A backlit panel of self-portraits by Julia Morrison called Quiddities dominates the 1980-95 room, complemented by the likes of Max Gimblett, Billy Apple, Richard Killeen, Ruth Watson, John Reynolds, Bill Hammond, Tony Fomison, Giovanni Intra, Fiona Pardington, and one of Michael Parekowhai's earliest works, a sculpture called The Indefinite Article, a homage to McCahon.
The space supports Conland's claim that by this stage New Zealand art is "really established, with a younger generation coming through, with much more bravado, a bit of punk, some strong conceptual statements".
The 1995 to today room boasts "a lot of work that hasn't been displayed before" - acquisitions by Michael Stevenson, Rohan Wealleans and Kate Newby, a work from Francis Upritchard's show Doomed Doomed All Doomed, Shane Cottons' startling blue portrait Te Waiwhariki, two Mark Adams photos from his Authentic Tribal Arts series and Parekowhai's Rainbow Servant Dreaming perched high on the wall, near the door.

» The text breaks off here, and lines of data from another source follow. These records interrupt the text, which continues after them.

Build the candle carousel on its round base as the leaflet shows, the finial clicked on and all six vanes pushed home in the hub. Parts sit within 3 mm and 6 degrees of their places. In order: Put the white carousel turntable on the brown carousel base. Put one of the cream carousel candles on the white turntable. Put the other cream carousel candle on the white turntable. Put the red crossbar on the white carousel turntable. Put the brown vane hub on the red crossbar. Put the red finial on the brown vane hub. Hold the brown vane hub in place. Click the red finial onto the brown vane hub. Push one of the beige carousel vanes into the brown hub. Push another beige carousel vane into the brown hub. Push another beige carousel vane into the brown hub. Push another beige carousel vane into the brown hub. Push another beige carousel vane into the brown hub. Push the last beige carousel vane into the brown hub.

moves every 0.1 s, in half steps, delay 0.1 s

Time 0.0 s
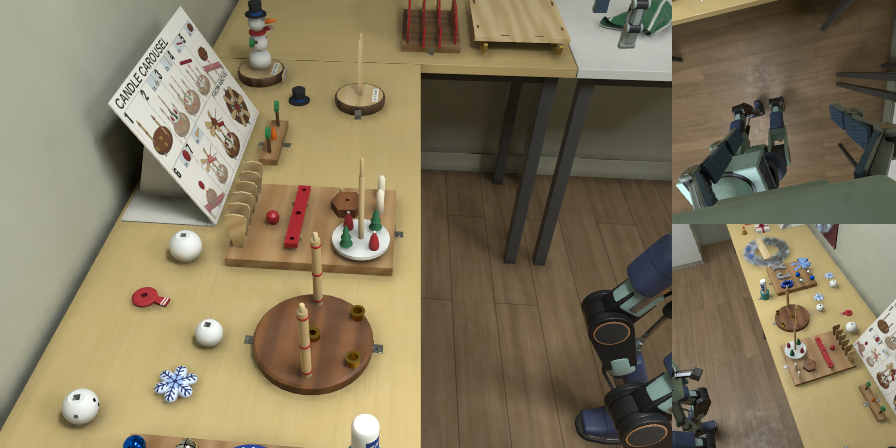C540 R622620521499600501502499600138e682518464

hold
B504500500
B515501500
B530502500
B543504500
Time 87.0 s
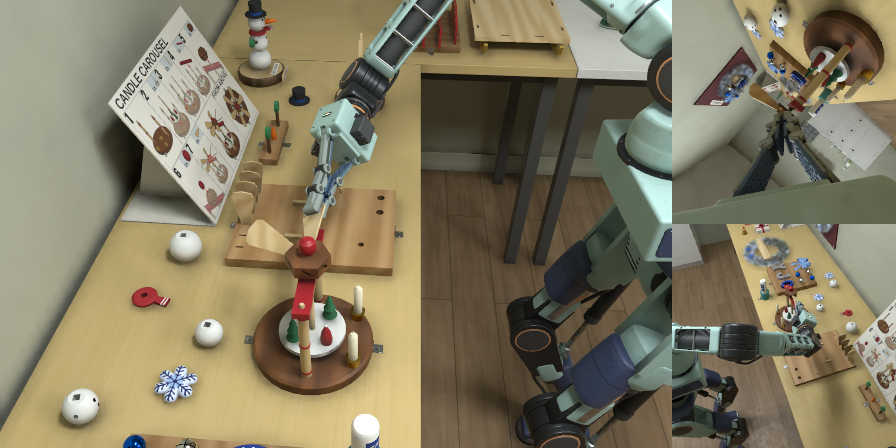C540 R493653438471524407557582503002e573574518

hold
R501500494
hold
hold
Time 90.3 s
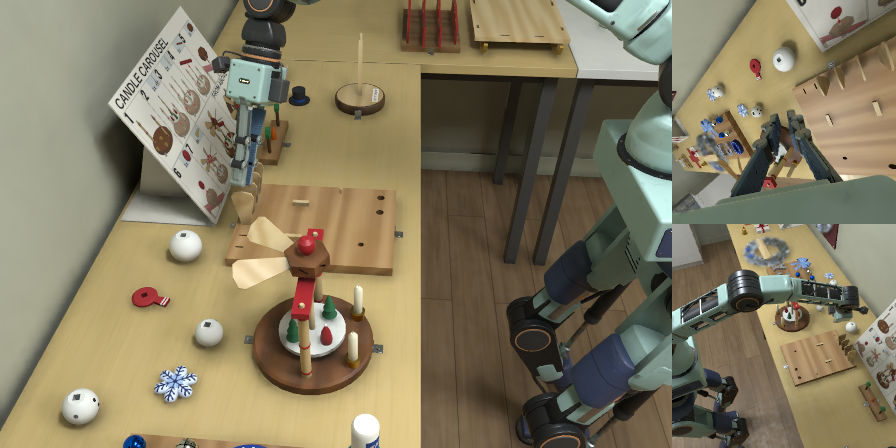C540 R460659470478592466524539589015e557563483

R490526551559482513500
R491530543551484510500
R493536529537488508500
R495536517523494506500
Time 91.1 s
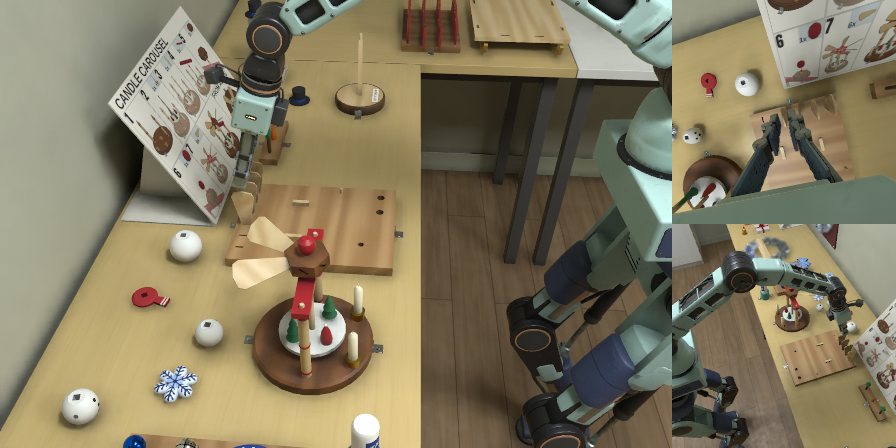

Says Conland: "I imagine the expectations on this room are going to be really heavy.
"We will be changing it regularly but for the first time it has to feel really alive."
Opening today
The public are invited to join the celebrations at 10am today on the Kitchener St forecourt of the gallery. After the ceremony, which includes a speech from Mayor Len Brown, a kapa haka display and a performance by the Auckland Philharmonic Orchestra, doors will open to the public at 11am.